It used to be said that missing the clinical diagnosis of aortic dissection was “the standard” as it is rare and often presents atypically. The diagnosis rate of aortic dissection changed with the landmark International Registry of Acute Aortic Dissection (IRAD) study in 2000, which deepened our understanding of the presentation.1 Nonetheless, aortic dissection remains difficult to diagnose, with one in six missed at the initial ED visit.
Explore This IssueACEP Now: Vol 36 – No 11 – November 2017
Herein lies the difficulty. Aortic dissection must be considered in all patients with chest, abdominal, or back pain; syncope; or stroke symptoms. Yet, we shouldn’t be working up every one of them, creating a resource utilization disaster. However, early, timely diagnosis is essential because each hour that passes from the onset of symptoms correlates with a 1 percent to 2 percent increase in mortality.
In this column, I’ll elucidate how to improve your diagnosis rate, without overimaging, by explaining five pain pearls, the concepts of “CP +1” and “1+ CP,” physical exam nuances, and how best to initially utilize tests.
The Five Pain Pearls of Aortic Dissection
- Ask the following three things of all patients with torso pain:
- What is the quality of pain? (The pain from aortic dissection is most commonly described as “sharp,” but the highest positive likelihood ratio [+LR] is for “tearing.”)
- What was the pain intensity at onset? (It is abrupt in aortic dissection.)
- What is the radiation of pain? (It is in the back and/or abdomen in aortic dissection.)
A 1998 study that reviewed a series of aortic dissection cases showed that for the 42 percent of physicians who asked about these three things, the diagnosis was suspected in 91 percent. When fewer than three questions were asked, dissection was suspected in only 49 percent.2
- Think of aortic dissection as the subarachnoid hemorrhage of the torso. Just like a patient who presents with a new-onset, severe, abrupt headache should be suspected of having a subarachnoid hemorrhage, if a patient describes a truly abrupt onset of severe torso pain with maximal intensity at onset, think aortic dissection.

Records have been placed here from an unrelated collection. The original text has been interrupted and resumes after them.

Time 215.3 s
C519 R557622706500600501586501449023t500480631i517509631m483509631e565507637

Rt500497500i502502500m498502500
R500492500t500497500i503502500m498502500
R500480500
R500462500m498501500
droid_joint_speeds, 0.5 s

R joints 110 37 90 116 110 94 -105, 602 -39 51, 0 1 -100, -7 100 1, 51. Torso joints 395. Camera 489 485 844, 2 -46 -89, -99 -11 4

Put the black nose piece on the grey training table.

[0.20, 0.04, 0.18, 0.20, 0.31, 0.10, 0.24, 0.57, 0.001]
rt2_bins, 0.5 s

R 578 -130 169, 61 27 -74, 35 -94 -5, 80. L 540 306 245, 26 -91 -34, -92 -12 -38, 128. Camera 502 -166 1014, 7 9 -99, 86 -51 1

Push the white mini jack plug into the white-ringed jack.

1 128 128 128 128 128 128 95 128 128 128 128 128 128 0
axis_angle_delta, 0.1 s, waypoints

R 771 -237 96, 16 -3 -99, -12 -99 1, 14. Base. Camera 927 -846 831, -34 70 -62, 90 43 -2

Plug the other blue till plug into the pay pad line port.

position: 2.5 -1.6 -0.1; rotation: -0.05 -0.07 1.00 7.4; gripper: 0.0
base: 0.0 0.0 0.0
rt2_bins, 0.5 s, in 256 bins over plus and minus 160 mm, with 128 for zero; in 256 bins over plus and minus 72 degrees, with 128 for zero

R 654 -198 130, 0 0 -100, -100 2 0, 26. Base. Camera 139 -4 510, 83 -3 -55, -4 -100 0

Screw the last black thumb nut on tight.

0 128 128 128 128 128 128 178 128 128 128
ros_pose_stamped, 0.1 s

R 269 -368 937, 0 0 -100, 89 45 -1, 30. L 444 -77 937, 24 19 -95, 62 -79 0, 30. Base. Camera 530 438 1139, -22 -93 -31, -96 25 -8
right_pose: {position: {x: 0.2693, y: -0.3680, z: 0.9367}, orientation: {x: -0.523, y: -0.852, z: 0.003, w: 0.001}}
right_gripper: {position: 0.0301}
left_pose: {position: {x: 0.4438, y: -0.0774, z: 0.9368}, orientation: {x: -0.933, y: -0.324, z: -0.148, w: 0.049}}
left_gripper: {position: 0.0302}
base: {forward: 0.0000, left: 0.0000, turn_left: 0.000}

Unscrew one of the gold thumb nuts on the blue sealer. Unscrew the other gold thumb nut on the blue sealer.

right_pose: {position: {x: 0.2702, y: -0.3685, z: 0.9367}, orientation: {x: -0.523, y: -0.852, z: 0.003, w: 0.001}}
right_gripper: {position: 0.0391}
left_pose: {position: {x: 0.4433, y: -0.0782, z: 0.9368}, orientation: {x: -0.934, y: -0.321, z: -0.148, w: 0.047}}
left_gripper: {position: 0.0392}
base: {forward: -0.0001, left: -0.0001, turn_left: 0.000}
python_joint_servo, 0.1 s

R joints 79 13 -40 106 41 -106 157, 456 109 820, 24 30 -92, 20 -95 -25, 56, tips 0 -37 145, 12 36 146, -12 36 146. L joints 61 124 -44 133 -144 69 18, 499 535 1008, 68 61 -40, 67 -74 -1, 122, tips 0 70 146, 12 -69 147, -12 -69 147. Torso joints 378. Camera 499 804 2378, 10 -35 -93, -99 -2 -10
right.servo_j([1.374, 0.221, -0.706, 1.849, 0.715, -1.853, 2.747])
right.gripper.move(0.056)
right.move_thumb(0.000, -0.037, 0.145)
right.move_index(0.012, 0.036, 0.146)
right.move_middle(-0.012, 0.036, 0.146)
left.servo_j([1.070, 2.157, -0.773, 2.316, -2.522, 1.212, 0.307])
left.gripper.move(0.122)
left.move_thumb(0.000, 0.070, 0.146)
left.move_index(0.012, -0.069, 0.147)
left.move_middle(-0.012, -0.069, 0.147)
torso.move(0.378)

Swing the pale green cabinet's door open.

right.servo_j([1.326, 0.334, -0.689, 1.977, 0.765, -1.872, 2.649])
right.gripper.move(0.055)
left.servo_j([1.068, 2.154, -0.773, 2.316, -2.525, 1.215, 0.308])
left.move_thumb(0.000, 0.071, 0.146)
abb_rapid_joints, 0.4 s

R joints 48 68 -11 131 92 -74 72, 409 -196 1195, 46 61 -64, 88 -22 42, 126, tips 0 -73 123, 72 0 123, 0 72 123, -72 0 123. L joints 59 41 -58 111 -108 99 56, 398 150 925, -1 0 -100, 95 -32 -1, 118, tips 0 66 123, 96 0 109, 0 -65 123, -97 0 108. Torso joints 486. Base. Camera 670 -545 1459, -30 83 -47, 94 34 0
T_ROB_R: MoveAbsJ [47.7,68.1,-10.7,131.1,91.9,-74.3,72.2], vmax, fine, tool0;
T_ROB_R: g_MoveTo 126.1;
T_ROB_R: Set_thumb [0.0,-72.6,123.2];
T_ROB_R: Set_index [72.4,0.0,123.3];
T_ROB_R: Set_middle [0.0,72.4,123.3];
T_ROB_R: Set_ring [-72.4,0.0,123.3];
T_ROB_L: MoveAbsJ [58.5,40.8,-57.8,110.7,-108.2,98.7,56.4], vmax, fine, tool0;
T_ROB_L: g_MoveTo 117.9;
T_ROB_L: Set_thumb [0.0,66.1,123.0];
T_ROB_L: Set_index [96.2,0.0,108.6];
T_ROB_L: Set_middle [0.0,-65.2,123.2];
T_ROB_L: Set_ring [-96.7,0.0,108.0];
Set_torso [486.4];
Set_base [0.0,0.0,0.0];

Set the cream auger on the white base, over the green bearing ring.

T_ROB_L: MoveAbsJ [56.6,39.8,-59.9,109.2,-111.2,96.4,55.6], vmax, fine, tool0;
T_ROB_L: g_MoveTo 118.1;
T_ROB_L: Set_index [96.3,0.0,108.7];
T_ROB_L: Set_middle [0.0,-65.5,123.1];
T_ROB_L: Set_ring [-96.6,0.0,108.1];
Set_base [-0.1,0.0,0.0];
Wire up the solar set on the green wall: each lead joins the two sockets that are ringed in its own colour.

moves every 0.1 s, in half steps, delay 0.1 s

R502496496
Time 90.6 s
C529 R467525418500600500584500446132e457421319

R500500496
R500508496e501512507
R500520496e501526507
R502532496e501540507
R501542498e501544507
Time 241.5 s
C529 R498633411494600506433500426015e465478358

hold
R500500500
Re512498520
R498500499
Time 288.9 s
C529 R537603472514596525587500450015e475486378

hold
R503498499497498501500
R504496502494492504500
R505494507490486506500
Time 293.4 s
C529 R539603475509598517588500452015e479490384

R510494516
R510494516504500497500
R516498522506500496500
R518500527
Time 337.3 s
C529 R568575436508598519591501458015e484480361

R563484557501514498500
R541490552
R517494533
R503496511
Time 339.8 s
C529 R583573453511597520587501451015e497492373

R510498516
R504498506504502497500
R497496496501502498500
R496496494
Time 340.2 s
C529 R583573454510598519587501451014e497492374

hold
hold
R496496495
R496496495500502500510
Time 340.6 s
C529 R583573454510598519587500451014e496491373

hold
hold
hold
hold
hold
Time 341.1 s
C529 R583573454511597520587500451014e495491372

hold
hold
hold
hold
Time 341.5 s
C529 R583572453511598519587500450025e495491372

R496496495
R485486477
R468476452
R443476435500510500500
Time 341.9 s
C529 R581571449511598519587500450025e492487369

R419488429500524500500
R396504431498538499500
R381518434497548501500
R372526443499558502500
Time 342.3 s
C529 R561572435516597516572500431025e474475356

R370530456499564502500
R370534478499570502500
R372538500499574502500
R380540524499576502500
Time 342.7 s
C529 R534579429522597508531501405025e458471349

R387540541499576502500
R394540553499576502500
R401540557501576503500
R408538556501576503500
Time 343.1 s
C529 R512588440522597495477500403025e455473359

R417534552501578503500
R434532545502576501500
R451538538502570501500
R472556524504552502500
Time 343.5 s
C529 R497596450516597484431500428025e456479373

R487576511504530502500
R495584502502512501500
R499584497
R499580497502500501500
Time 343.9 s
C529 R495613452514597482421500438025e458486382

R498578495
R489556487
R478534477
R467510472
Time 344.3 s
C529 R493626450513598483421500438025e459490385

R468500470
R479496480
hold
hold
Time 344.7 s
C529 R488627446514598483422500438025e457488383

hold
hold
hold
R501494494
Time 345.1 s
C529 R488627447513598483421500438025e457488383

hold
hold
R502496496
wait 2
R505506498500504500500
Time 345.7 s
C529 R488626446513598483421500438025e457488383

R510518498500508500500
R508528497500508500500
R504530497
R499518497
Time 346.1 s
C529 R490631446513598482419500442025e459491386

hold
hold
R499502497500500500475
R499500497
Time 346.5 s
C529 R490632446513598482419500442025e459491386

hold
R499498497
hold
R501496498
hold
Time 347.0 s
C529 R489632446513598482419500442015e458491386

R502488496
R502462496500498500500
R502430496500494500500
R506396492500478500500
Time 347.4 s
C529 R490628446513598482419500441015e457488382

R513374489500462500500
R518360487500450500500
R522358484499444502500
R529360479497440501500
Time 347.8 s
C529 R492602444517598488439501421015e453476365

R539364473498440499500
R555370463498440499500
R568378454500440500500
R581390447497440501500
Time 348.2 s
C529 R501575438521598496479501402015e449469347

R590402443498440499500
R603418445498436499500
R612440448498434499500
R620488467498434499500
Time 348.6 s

- If you find yourself treating your chest pain patient with IV opioids to control severe colicky pain, think about aortic dissection.
- Migrating pain has a +LR of 7.6.1 In addition to the old adage, “Pain above and below the diaphragm should heighten your suspicion for aortic dissection,” severe pain that progresses and moves in the same vector as the aorta significantly increases the likelihood of aortic dissection.
- The pain can be intermittent as dissection of the aortic intima stops and starts. The combination of severe migrating and intermittent pain should raise the suspicion for aortic dissection.
Painless Aortic Dissection
While IRAD reported a painless aortic dissection rate of about 5 percent, a more recent study out of Japan reported that 17 percent of aortic dissection patients had no pain.3 These patients presented more frequently with a persistent disturbance of consciousness, syncope, or a focal neurological deficit. Cardiac tamponade was more frequent in the pain-free group as well.
The Concepts of “CP +1” and “1+ CP”
The intimal tear in the aorta can devascularize any organ from head to toe, including the brain, heart, kidneys, and spinal cord. Thus, 5 percent of dissections present as strokes, and these certainly are not the kind of stroke patients who should be receiving tPA! An objective focal neurologic deficit in the setting of acute, unexplained chest pain (CP) has +LR of 33 for aortic dissection, almost diagnostic. Some of the CP +1 phenomena to think about include torso pain, cerebrovascular accident, paralysis, hoarseness (recurrent laryngeal nerve), and limb ischemia.